FFST overview
Advances in hardware manufacturing and technology have enabled the computer industry to vastly improve the reliability of circuitry and reduce hardware cost. Less expensive hardware has stimulated extensive use of circuitry to detect failures or deteriorating circuit performance and 'call home', pointing out what component should be replaced. The results are significant reduction in repair time and even more significant reductions in service skill and labor.

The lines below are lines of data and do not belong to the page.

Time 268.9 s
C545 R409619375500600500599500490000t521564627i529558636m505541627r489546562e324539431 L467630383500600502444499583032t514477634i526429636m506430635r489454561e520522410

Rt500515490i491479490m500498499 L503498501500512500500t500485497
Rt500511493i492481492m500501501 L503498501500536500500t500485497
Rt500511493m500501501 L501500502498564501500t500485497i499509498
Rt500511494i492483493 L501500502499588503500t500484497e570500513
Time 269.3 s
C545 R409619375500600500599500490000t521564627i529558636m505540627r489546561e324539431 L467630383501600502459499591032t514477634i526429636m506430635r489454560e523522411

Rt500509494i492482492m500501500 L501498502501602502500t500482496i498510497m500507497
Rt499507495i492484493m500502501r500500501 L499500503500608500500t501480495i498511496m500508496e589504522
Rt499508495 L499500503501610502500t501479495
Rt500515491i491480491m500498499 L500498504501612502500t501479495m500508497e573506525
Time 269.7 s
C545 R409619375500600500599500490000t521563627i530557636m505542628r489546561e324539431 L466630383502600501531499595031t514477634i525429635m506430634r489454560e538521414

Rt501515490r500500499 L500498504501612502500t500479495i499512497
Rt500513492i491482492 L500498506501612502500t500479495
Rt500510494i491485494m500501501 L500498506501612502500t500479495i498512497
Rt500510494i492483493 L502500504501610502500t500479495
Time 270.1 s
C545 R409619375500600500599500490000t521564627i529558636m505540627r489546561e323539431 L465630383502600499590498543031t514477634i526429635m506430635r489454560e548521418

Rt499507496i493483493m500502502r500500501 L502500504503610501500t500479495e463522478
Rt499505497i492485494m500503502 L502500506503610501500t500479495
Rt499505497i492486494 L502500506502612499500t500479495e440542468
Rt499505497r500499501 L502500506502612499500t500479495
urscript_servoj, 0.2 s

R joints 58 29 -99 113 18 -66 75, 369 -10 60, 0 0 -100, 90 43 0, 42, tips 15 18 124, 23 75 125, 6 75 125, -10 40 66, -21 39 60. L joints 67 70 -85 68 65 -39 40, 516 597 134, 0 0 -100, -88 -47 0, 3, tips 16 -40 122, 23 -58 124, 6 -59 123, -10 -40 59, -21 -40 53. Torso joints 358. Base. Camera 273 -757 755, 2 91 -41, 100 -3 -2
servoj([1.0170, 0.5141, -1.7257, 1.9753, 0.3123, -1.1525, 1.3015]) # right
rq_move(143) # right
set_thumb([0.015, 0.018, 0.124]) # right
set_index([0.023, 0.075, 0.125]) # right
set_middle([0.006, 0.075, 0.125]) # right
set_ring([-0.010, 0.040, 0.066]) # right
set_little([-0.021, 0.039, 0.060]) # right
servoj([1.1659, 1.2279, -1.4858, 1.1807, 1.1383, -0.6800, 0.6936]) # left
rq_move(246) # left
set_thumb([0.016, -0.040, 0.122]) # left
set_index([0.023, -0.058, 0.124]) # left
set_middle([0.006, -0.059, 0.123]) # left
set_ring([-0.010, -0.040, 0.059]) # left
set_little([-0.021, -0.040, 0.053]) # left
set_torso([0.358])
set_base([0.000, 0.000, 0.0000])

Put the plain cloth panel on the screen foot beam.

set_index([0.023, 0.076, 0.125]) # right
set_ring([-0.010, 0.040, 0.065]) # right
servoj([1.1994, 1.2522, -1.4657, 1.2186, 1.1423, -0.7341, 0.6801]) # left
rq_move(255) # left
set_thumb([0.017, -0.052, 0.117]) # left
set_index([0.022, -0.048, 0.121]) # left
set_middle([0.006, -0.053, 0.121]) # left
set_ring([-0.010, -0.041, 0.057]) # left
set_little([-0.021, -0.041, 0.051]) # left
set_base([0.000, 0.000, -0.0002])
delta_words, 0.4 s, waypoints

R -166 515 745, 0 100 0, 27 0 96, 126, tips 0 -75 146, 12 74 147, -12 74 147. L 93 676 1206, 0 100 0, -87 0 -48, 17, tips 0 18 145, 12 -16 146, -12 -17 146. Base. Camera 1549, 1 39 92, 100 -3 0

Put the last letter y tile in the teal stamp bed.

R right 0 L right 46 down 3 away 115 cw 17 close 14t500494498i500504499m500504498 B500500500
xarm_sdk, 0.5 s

As hardware reliability improves, software problems account for a greater portion of system and application interruptions because software has not enjoyed the same degree of advancement in technology as hardware. Although great strides have been made in quality, often measured as errors per 1000 lines of code, the amount of code and system complexity have increased to make this improvement barely visible. Currently, the industry offers programs based on several different failure capture techniques requiring a variety of personnel skills and system resources to recognize and resolve failures across a system.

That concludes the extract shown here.